The Ivy Coach Daily
September 8, 2023
2023-2024 MIT Supplemental Essay Prompts
The Massachusetts Institute of Technology has released its essay prompts for applicants to the Class of 2028. The Institute, one of the last highly selective universities to release its essay prompts for the 2023-2024 admissions cycle, poses five required essay prompts to this year’s applicants in addition to an optional text box in which applicants can include anything else they wish to share. So what are this year’s MIT essay prompts? Let’s check them out!
2023-2024 Massachusetts Institute of Technology Essay Topics and Questions
MIT applicants are asked to answer the following five short answer essay prompts in 100-200 words.
1. What field of study appeals to you the most right now? (Note: Applicants select from a drop-down list.) Tell us more about why this field of study at MIT appeals to you.
This essay is an opportunity for students to articulate the origin story of their interest in a specific discipline — a discipline that is ideally showcased through their activities section and other MIT essays (always in complementary, never redundant ways). Students should focus on how they became interested in the field as high schoolers rather than as children.
2. We know you lead a busy life, full of activities, many of which are required of you. Tell us about something you do simply for the pleasure of it.
When answering this essay prompt, so many students choose to write about an activity that brings them joy that fails to showcase intellectual curiosity.
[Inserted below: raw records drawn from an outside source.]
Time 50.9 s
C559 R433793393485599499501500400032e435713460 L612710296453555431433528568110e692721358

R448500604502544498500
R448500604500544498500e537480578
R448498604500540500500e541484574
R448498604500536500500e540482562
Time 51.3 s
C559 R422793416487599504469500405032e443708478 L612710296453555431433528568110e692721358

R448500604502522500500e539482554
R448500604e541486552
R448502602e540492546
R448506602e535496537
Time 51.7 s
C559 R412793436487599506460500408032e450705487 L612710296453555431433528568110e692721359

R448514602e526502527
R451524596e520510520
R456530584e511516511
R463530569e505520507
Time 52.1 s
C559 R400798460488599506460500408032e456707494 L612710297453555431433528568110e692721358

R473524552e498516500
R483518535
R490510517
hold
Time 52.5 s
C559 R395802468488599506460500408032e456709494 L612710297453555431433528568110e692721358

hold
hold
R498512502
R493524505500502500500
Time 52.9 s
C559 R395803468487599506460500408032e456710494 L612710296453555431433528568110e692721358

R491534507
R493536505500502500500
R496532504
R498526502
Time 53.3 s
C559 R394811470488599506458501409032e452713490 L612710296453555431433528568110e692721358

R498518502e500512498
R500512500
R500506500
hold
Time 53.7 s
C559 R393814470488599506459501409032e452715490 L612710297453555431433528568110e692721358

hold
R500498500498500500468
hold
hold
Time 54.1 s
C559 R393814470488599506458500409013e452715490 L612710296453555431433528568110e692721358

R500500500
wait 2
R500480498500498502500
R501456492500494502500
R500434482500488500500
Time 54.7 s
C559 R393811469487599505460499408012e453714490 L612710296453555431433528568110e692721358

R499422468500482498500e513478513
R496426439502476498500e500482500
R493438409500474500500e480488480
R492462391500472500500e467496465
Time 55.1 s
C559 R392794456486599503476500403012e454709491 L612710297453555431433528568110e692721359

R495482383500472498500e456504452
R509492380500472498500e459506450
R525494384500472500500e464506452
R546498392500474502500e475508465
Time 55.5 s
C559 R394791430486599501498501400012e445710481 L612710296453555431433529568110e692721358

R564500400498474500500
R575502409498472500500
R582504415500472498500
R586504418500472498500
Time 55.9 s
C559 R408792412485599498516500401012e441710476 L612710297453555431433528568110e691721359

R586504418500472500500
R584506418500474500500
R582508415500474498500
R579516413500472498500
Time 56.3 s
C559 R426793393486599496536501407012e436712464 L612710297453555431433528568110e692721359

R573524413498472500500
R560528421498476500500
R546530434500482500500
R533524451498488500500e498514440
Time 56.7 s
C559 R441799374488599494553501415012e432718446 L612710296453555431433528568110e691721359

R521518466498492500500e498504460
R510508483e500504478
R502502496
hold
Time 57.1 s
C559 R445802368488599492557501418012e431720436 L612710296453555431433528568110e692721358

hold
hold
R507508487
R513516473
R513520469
The activity an applicant chooses need not relate to their hook that they’ve ideally showcased in other essays and their activities section. But it must showcase how an applicant thinks. Tie-dyeing a t-shirt isn’t an intellectual pursuit — until a student zeroes in on the math behind tie-dyeing. Do you get the idea?
3. How has the world you come from—including your opportunities, experiences, and challenges—shaped your dreams and aspirations?
In the majority opinion striking down Affirmative Action, Supreme Court Chief Justice John Roberts penned a loophole for colleges to still factor in the influence of a student’s race or background. This essay is an opportunity for applicants to capitalize on this loophole.
Of course, students need not be underrepresented minorities to answer this prompt. Applicants could instead focus on their faith, community, or experiences that have shaped who they are and who they hope to be.
4. MIT brings people with diverse backgrounds together to collaborate, from tackling the world’s biggest challenges to lending a helping hand. Describe one way you have collaborated with others to learn from them, with them, or contribute to your community together.
MIT’s admissions committee wants to see that an applicant can play well in the sandbox with others. Too many know-it-alls apply to MIT. MIT is sifting through applications to identify students who have strong opinions but are malleable to change them when presented with differing viewpoints.
Through a specific anecdote, applicants should describe an example of a time they worked with others to address a problem in their community — ideally related to their hook so that their application sings with a singular talent rather than well-roundedness. If an applicant’s hook is environmental science, their answer will hopefully focus on an environmental issue in their community.
5. How did you manage a situation or challenge that you didn’t expect? What did you learn from it?
Too many applicants choose to write about tough graders or rigorous exams. It’s a mistake. MIT’s admissions committee seek to admit students for whom learning comes easily rather than students who have to work hard to get great grades and scores. Besides, by writing about grades and tests, it implies that’s what matters to the applicant.
Students should instead focus on an anecdote that showcases their love of learning. It could be a time when an applicant was debating a hot-button political issue with a classmate in a political science course. Maybe the fellow student they were discussing raised a point the applicant didn’t foresee and for which they didn’t have a retort. So the applicant hit the library and learned more about the issue, only to come back the next day to either counter or further substantiate the fellow student’s position.
Optional Open-Ended Additional Information Textbox
MIT’s admissions committee also includes a final, open-ended text box with the below instructions and 650 words available in the text box:
There is also one final, open-ended, additional-information text box where you can tell us anything else you think we really ought to know.
In this free response, many students include their Common Application Personal Statement. So long as it fits like a puzzle piece with the MIT supplemental essays, we at Ivy Coach fully support that since any optional essay in elite college admissions should not be considered optional. Instead, it should be viewed as an opportunity to inspire admissions officers to root for an applicant.